Kredite für Investitionen und Betriebsmittel

Die Kleinbauern können von der Norandino Spar- und Kreditkooperative Kredite erhalten und finanzieren damit Landerwerbe, Investitionen, Betriebsmittel wie Dünger und erhalten auf Wunsch eine Vorfinanzierung der Ernteerlöse. Diese Kooperative ist ein Mikrofinanzinstitut und stellt ein selbstständiges Unternehmen dar. Die Kleinbauern der Agrar-Kooperative sind in der Regel auch Mitglied der Spar- und Kreditkooperative, die daneben noch weitere Mitglieder hat. Oikocredit ist sowohl Partner und Kreditgeber der Agrar-Kooperative als auch der Spar- und Kredit-Kooperative.  Santiago Paz López bestätigte mir auf Nachfrage, dass ein laufender vertrauensvoller Kontakt mit der peruanischen Geschäftsstelle von Oikocredit bestehe.

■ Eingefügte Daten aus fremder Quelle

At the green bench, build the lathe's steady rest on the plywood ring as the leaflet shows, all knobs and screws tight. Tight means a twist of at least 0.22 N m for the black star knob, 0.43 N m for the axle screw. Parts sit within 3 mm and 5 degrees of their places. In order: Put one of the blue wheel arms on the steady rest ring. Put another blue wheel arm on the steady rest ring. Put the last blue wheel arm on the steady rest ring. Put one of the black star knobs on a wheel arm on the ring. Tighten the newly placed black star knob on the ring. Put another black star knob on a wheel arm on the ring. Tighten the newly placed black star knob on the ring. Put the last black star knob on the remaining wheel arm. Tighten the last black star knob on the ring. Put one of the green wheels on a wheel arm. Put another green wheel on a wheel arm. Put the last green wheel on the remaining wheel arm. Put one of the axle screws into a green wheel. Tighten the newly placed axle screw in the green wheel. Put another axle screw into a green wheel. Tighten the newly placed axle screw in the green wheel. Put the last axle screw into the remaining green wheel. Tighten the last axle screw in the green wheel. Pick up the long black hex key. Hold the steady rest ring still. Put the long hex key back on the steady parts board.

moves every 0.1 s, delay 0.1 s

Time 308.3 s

Norandino arbeitet vor allem in Norden Perus.

Klimawandel eine große Herausforderung

Ein großes Problem ist der Klimawandel. Nordperu sei dabei die am drittstärksten betroffene Region auf der Erde, bemerkte Paz López. Man reagiert darauf mit einem an trockene Bedingungen angepassten Anbau und mit Wiederaufforstungsmaßnahmen. Erfreulich sei, dass Norandino zunehmend Gehör bei staatlichen Einrichtungen erhalte und so auch bei Naturkatastrophen neben eigenen Hilfen staatliche Unterstützung erreichen könne. In den letzten Jahren habe sich die vom Staat geschaffene Infrastruktur in der Region deutlich verbessert, was auch auf das gewachsene wirtschaftliche Gewicht und Selbstvertrauen der in der Genossenschaft zusammengeschlossenen Bauern zurückzuführen sei.